If by some remote chance he has had some type of mental 'breakdown', some unknown illness that is affecting his behaviour, or has a drug problem and he wants to heal, he needs to deal with that on his own. But I think it much more likely that he's had a massive change of heart and is too much of a coward to tell you.

lorelei9 · 03/01/2016 00:33

Lemmy, you ask "why won't he be honest". But you be honest with yourself, why are you with this man? Whatever mix up he has in his head, you also have one. You must address it by finishing this relationship, then ask yourself how you got here.

And please make some friends, I'm highly introverted but it's great to have people for mutual support. I feel as if "no friends" is a common feature when people post about relationships that they should leave. Don't be that poster in five years saying " I thought he'd change". This relationship needs to end.

ShmooBooMoo · 03/01/2016 00:52

Because he's gutless! If he gets you to call it a day he ceases to become the bad guy, doesn't he?

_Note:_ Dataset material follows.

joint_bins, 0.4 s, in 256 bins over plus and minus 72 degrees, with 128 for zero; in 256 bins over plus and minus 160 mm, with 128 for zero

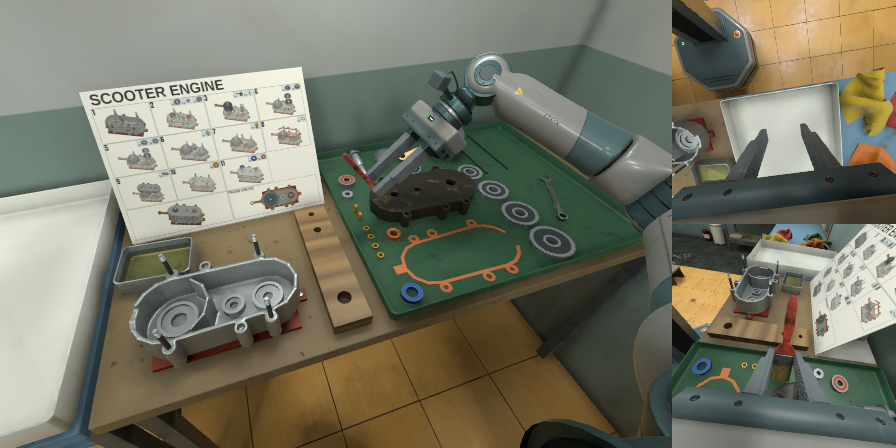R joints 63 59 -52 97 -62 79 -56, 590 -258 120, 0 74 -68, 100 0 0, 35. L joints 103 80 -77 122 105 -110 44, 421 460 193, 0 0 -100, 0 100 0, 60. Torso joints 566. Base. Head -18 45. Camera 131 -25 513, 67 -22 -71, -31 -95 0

Skzr1214 · 03/01/2016 00:55

Get out of it as fast as you can! You can do this. You deserve much much better, not a reminder of ex just before wedding invitations are being sent out. It's as big a warning sign as could be. He needs time to grow up and you should not be the one changing his diapers while he is at it. Get out fast. Hugs!

PegsPigs · 03/01/2016 00:57

I'm so sorry Lemmy but if you read this thread on MN and it wasn't you as the OP what would you be saying? Don't marry a man who makes you feel this way. Being on your own is better than being with someone who makes you unhappy. Forever is a long time to be unhappy Flowers

TheTigerIsOut · 03/01/2016 01:05

This man is screaming at you, with his actions, that he doesn't want to marry you but you are trying to talk him into reason and get going with the wedding? Why on Earth are you insisting?

Let him go, he wants out but doesn't have the courage to break the engagement himself.